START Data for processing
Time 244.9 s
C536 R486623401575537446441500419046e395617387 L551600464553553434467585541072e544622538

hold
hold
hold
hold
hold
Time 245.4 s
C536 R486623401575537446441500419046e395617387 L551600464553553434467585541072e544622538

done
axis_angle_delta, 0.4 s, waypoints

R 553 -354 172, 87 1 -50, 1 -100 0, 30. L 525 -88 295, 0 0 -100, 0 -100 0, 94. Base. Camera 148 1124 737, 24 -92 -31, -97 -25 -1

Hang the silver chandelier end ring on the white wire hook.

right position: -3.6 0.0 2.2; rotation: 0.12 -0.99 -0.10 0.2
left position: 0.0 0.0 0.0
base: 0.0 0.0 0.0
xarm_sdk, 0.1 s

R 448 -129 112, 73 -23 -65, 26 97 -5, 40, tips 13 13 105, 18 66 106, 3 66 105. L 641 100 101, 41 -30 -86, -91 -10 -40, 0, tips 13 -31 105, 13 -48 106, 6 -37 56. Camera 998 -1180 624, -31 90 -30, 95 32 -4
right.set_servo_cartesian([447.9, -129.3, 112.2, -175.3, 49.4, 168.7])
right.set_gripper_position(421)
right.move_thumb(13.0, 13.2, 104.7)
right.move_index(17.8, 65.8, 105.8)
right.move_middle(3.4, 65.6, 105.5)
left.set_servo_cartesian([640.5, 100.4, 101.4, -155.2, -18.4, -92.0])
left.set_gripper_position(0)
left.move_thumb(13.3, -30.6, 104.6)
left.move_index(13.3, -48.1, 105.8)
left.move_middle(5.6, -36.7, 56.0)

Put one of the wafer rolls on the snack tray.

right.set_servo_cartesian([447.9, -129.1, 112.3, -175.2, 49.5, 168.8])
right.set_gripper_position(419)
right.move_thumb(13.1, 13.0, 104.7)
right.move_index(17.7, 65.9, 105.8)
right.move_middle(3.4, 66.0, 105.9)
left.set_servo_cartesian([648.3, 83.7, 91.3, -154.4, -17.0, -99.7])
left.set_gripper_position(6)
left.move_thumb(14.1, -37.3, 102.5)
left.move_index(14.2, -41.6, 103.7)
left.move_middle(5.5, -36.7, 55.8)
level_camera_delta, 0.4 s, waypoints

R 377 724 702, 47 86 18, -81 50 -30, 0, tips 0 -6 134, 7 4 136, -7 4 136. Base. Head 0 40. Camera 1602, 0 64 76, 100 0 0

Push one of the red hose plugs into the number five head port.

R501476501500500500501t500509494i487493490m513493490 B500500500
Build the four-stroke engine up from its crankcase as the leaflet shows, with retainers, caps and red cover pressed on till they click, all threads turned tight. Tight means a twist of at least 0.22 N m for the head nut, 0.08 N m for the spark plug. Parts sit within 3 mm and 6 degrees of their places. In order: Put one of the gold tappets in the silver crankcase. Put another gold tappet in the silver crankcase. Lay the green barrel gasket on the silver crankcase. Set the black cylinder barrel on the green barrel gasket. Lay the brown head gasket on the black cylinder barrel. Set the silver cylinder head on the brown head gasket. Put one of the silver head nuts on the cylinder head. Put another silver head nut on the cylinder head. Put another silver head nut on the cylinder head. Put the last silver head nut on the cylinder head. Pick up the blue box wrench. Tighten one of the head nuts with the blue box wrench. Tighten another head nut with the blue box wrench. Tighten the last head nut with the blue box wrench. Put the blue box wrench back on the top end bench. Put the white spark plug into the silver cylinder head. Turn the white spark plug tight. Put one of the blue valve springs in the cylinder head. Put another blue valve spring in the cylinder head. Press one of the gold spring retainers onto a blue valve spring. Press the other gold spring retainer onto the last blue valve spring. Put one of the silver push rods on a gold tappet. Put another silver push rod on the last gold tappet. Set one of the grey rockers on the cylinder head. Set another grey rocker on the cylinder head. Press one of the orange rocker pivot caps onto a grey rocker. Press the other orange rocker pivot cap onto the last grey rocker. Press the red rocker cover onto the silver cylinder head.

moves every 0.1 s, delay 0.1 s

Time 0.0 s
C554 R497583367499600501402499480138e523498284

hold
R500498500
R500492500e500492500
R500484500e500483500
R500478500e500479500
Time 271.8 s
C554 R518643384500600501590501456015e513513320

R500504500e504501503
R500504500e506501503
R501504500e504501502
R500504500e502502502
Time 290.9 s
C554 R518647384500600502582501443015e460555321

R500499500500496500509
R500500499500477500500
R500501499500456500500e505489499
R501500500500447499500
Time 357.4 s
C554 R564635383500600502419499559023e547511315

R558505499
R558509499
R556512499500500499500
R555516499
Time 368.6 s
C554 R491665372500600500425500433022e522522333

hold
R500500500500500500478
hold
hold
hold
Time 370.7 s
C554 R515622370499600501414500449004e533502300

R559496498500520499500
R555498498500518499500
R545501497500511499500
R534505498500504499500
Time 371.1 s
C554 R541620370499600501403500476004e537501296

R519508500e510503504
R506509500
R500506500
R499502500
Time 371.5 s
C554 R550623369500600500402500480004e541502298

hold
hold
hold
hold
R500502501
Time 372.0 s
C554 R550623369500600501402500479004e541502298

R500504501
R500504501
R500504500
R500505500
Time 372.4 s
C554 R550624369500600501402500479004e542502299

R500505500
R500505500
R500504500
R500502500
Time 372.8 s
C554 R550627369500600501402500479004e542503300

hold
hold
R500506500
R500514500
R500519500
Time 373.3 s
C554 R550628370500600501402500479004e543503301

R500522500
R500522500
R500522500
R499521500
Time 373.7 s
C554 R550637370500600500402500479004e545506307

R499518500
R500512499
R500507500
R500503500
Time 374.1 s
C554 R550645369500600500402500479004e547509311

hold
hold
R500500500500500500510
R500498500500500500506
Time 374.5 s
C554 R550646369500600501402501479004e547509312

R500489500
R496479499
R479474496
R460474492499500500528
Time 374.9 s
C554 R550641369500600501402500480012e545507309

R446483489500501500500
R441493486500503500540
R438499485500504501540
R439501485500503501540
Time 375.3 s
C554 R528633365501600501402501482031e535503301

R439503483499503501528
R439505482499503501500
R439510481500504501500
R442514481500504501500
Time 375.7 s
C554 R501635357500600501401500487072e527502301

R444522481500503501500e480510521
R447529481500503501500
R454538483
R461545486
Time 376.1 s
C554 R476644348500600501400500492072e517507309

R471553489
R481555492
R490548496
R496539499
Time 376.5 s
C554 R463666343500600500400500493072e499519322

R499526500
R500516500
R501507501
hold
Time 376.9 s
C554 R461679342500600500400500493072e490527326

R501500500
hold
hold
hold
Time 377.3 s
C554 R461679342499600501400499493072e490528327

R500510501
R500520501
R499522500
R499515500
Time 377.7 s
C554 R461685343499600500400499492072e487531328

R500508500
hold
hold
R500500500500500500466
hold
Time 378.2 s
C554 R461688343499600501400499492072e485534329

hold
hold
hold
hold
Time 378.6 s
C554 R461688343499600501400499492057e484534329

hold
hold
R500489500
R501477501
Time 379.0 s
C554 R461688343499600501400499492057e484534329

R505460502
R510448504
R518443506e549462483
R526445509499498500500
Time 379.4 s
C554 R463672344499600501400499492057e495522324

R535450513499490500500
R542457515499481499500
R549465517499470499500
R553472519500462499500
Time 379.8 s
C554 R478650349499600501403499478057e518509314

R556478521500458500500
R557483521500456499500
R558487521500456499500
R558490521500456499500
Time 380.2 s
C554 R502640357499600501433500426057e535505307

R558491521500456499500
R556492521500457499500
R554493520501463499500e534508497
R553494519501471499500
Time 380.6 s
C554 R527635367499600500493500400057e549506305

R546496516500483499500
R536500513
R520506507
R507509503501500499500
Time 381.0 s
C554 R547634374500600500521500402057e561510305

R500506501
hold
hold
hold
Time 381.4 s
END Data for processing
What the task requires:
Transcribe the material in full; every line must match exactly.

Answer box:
Time 244.9 s
C536 R486623401575537446441500419046e395617387 L551600464553553434467585541072e544622538

hold
hold
hold
hold
hold
Time 245.4 s
C536 R486623401575537446441500419046e395617387 L551600464553553434467585541072e544622538

done
axis_angle_delta, 0.4 s, waypoints

R 553 -354 172, 87 1 -50, 1 -100 0, 30. L 525 -88 295, 0 0 -100, 0 -100 0, 94. Base. Camera 148 1124 737, 24 -92 -31, -97 -25 -1

Hang the silver chandelier end ring on the white wire hook.

right position: -3.6 0.0 2.2; rotation: 0.12 -0.99 -0.10 0.2
left position: 0.0 0.0 0.0
base: 0.0 0.0 0.0
xarm_sdk, 0.1 s

R 448 -129 112, 73 -23 -65, 26 97 -5, 40, tips 13 13 105, 18 66 106, 3 66 105. L 641 100 101, 41 -30 -86, -91 -10 -40, 0, tips 13 -31 105, 13 -48 106, 6 -37 56. Camera 998 -1180 624, -31 90 -30, 95 32 -4
right.set_servo_cartesian([447.9, -129.3, 112.2, -175.3, 49.4, 168.7])
right.set_gripper_position(421)
right.move_thumb(13.0, 13.2, 104.7)
right.move_index(17.8, 65.8, 105.8)
right.move_middle(3.4, 65.6, 105.5)
left.set_servo_cartesian([640.5, 100.4, 101.4, -155.2, -18.4, -92.0])
left.set_gripper_position(0)
left.move_thumb(13.3, -30.6, 104.6)
left.move_index(13.3, -48.1, 105.8)
left.move_middle(5.6, -36.7, 56.0)

Put one of the wafer rolls on the snack tray.

right.set_servo_cartesian([447.9, -129.1, 112.3, -175.2, 49.5, 168.8])
right.set_gripper_position(419)
right.move_thumb(13.1, 13.0, 104.7)
right.move_index(17.7, 65.9, 105.8)
right.move_middle(3.4, 66.0, 105.9)
left.set_servo_cartesian([648.3, 83.7, 91.3, -154.4, -17.0, -99.7])
left.set_gripper_position(6)
left.move_thumb(14.1, -37.3, 102.5)
left.move_index(14.2, -41.6, 103.7)
left.move_middle(5.5, -36.7, 55.8)
level_camera_delta, 0.4 s, waypoints

R 377 724 702, 47 86 18, -81 50 -30, 0, tips 0 -6 134, 7 4 136, -7 4 136. Base. Head 0 40. Camera 1602, 0 64 76, 100 0 0

Push one of the red hose plugs into the number five head port.

R501476501500500500501t500509494i487493490m513493490 B500500500
Build the four-stroke engine up from its crankcase as the leaflet shows, with retainers, caps and red cover pressed on till they click, all threads turned tight. Tight means a twist of at least 0.22 N m for the head nut, 0.08 N m for the spark plug. Parts sit within 3 mm and 6 degrees of their places. In order: Put one of the gold tappets in the silver crankcase. Put another gold tappet in the silver crankcase. Lay the green barrel gasket on the silver crankcase. Set the black cylinder barrel on the green barrel gasket. Lay the brown head gasket on the black cylinder barrel. Set the silver cylinder head on the brown head gasket. Put one of the silver head nuts on the cylinder head. Put another silver head nut on the cylinder head. Put another silver head nut on the cylinder head. Put the last silver head nut on the cylinder head. Pick up the blue box wrench. Tighten one of the head nuts with the blue box wrench. Tighten another head nut with the blue box wrench. Tighten the last head nut with the blue box wrench. Put the blue box wrench back on the top end bench. Put the white spark plug into the silver cylinder head. Turn the white spark plug tight. Put one of the blue valve springs in the cylinder head. Put another blue valve spring in the cylinder head. Press one of the gold spring retainers onto a blue valve spring. Press the other gold spring retainer onto the last blue valve spring. Put one of the silver push rods on a gold tappet. Put another silver push rod on the last gold tappet. Set one of the grey rockers on the cylinder head. Set another grey rocker on the cylinder head. Press one of the orange rocker pivot caps onto a grey rocker. Press the other orange rocker pivot cap onto the last grey rocker. Press the red rocker cover onto the silver cylinder head.

moves every 0.1 s, delay 0.1 s

Time 0.0 s
C554 R497583367499600501402499480138e523498284

hold
R500498500
R500492500e500492500
R500484500e500483500
R500478500e500479500
Time 271.8 s
C554 R518643384500600501590501456015e513513320

R500504500e504501503
R500504500e506501503
R501504500e504501502
R500504500e502502502
Time 290.9 s
C554 R518647384500600502582501443015e460555321

R500499500500496500509
R500500499500477500500
R500501499500456500500e505489499
R501500500500447499500
Time 357.4 s
C554 R564635383500600502419499559023e547511315

R558505499
R558509499
R556512499500500499500
R555516499
Time 368.6 s
C554 R491665372500600500425500433022e522522333

hold
R500500500500500500478
hold
hold
hold
Time 370.7 s
C554 R515622370499600501414500449004e533502300

R559496498500520499500
R555498498500518499500
R545501497500511499500
R534505498500504499500
Time 371.1 s
C554 R541620370499600501403500476004e537501296

R519508500e510503504
R506509500
R500506500
R499502500
Time 371.5 s
C554 R550623369500600500402500480004e541502298

hold
hold
hold
hold
R500502501
Time 372.0 s
C554 R550623369500600501402500479004e541502298

R500504501
R500504501
R500504500
R500505500
Time 372.4 s
C554 R550624369500600501402500479004e542502299

R500505500
R500505500
R500504500
R500502500
Time 372.8 s
C554 R550627369500600501402500479004e542503300

hold
hold
R500506500
R500514500
R500519500
Time 373.3 s
C554 R550628370500600501402500479004e543503301

R500522500
R500522500
R500522500
R499521500
Time 373.7 s
C554 R550637370500600500402500479004e545506307

R499518500
R500512499
R500507500
R500503500
Time 374.1 s
C554 R550645369500600500402500479004e547509311

hold
hold
R500500500500500500510
R500498500500500500506
Time 374.5 s
C554 R550646369500600501402501479004e547509312

R500489500
R496479499
R479474496
R460474492499500500528
Time 374.9 s
C554 R550641369500600501402500480012e545507309

R446483489500501500500
R441493486500503500540
R438499485500504501540
R439501485500503501540
Time 375.3 s
C554 R528633365501600501402501482031e535503301

R439503483499503501528
R439505482499503501500
R439510481500504501500
R442514481500504501500
Time 375.7 s
C554 R501635357500600501401500487072e527502301

R444522481500503501500e480510521
R447529481500503501500
R454538483
R461545486
Time 376.1 s
C554 R476644348500600501400500492072e517507309

R471553489
R481555492
R490548496
R496539499
Time 376.5 s
C554 R463666343500600500400500493072e499519322

R499526500
R500516500
R501507501
hold
Time 376.9 s
C554 R461679342500600500400500493072e490527326

R501500500
hold
hold
hold
Time 377.3 s
C554 R461679342499600501400499493072e490528327

R500510501
R500520501
R499522500
R499515500
Time 377.7 s
C554 R461685343499600500400499492072e487531328

R500508500
hold
hold
R500500500500500500466
hold
Time 378.2 s
C554 R461688343499600501400499492072e485534329

hold
hold
hold
hold
Time 378.6 s
C554 R461688343499600501400499492057e484534329

hold
hold
R500489500
R501477501
Time 379.0 s
C554 R461688343499600501400499492057e484534329

R505460502
R510448504
R518443506e549462483
R526445509499498500500
Time 379.4 s
C554 R463672344499600501400499492057e495522324

R535450513499490500500
R542457515499481499500
R549465517499470499500
R553472519500462499500
Time 379.8 s
C554 R478650349499600501403499478057e518509314

R556478521500458500500
R557483521500456499500
R558487521500456499500
R558490521500456499500
Time 380.2 s
C554 R502640357499600501433500426057e535505307

R558491521500456499500
R556492521500457499500
R554493520501463499500e534508497
R553494519501471499500
Time 380.6 s
C554 R527635367499600500493500400057e549506305

R546496516500483499500
R536500513
R520506507
R507509503501500499500
Time 381.0 s
C554 R547634374500600500521500402057e561510305

R500506501
hold
hold
hold
Time 381.4 s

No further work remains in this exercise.